How is an epsilon of 1/1000 non-negligible?

Question

Lately I've been studying cryptography and in the current course I'm taking we're reviewing statistical tests and how they can be used to determine if a pseudo-random generator is secure or not.

Essentially, one of the requirements for a Pseudo-random generator to be secure is that the probability of guessing the next bit in the string is less than 1/2 + a non-negligible epsilon (epsilon being any statistical advantage the computer has of guessing the next bit of the string due to insecurity in the PRG).

In an example the professor uses, he states that the probability of guessing the next bit of output from the PRG is 1/2 + 1/1000 (the non negligible epsilon).

How is 1/1000 non-negligible? I understand we're using computers with thousands of times faster processing power than a normal human brain, but that still means that a computer only has a 50.1% chance of guessing the correct bit. How can a computer leverage that tiny extra probability to crack a secret key?

Answer 1

How can a computer leverage that tiny extra probability to crack a secret key?

The answer to that depends on what type of key it is, how it's being used, etc. Certainly, the bias would make a brute-force attack easier, but you probably wouldn't need to worry about that, regardless.

Your professor, though, is trying to answer a different question. He wants to know, and wants you to think about:

How small does the bias have to be in order to ensure that no one can leverage it to crack a secret key?

Note that this question is general: it makes absolutely no reference to what kind of key is being generated, or how it's being used. And this is how it should be: we're designing a general-purpose PRNG, so we shouldn't make assumptions about those things.

Suppose we used this PRNG to generate a 128-bit AES key. Well, assuming the bits are independent (but have the 1/1000 bias), then some math shows that the statistical distance between the result and a truly random 128-bit value is about 0.018. It follows if you used this PRNG in place of some mathematically perfect one, an attacker might be able to increase the chances of a successful attack by as much as 1.8% (but by no more than that).

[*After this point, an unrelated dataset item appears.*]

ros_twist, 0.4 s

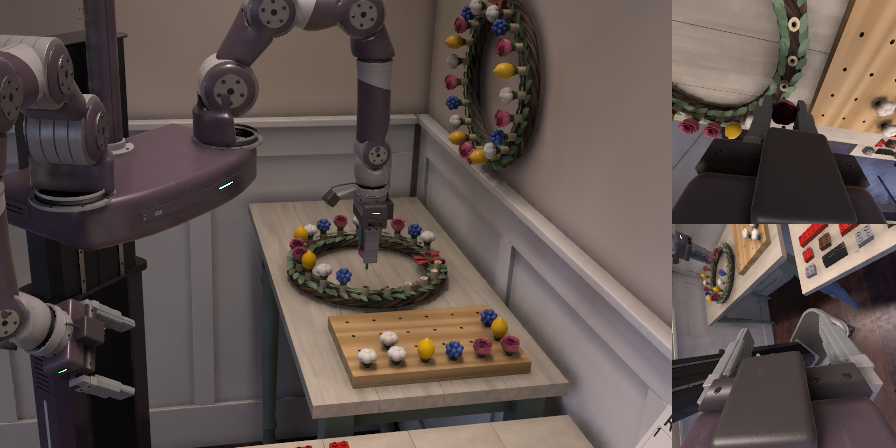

Is this something you should be worried about? Well, if it's a 1.8% increased chance of someone decrypting a harmless IM conversation you had with a friend... probably not. On the other hand, if you're encrypting your bank password or a set of nuclear launch codes, a 1.8% increased chance of being compromised is probably an intolerable risk.

The 1.8% is an upperbound. We might not be able to find an attack that obtains that advantage. But by limiting the bias to something like 2^{-80}, we can safely stop worrying about the matter entirely.

The theorists would define a bias as "negligible" if it decreases "really fast" with respect to some adjustable parameter of the PRNG. This definition aims to ensure that we can always choose a value for the PRNG parameter such that (1) it's bias is quantitatively really small, e.g. 2^{-80}, but (2) the PRNG is still efficient.

Ultimately, however, you have to fix the parameter when you go and actually start using the PRNG. At this point, you have to decide what concrete value of "negligible" you're comfortable with. This is a judgement call, but any reasonable PRNG will let you put it safely in the "we don't even have to worry about this" territory and still produce outputs as quickly as you could ask for.

Answer 2

A negligible function is one which decreases more rapidly than the inverse of any polynomial. A constant does not decrease at all, hence it is obviously non-negligible.

Answer 3

I'm going to use the following definition of a negligible function (source - http://www.cs.cornell.edu/courses/cs4830/2010fa/lecnotes.pdf page 27):

A function $\epsilon(n)$ is negligible if for every $c$, there exists some $n_0$ such that for all $n > n_0$, $\epsilon(n) ≤ \frac{1}{n^c}$.

Intuitively, a negligible function is asymptotically smaller than the inverse of any fixed polynomial. Examples of negligible functions include $2^{−n}$ and $n^{−log log n}$. We say that a function $t(n)$ is non-negligible if there exists some constant $c$ such that for infinitely many points $\{n_0, n_1, ...\}, t(n_i) > n_i^c$. This notion becomes important in proofs that work by contradiction.

This means that what non-negligible means is contextual, and is actually a function of $n$. Given a 0.1% bias we may not be able to crack a secret key but we can perhaps distinguish the output of the PRG from true random. If the PRG produces output not computationally indistinguishable from random then it is by definition not cryptographically secure. From there (as happened with RC4 I believe)) one is able to make a better than random guess as to what the bits of a key / key stream are. Hope that helps!

Answer 4

Look into brute force factorization. If you can leverage a weakness in the PRNG then your factorization time is substantially diminished.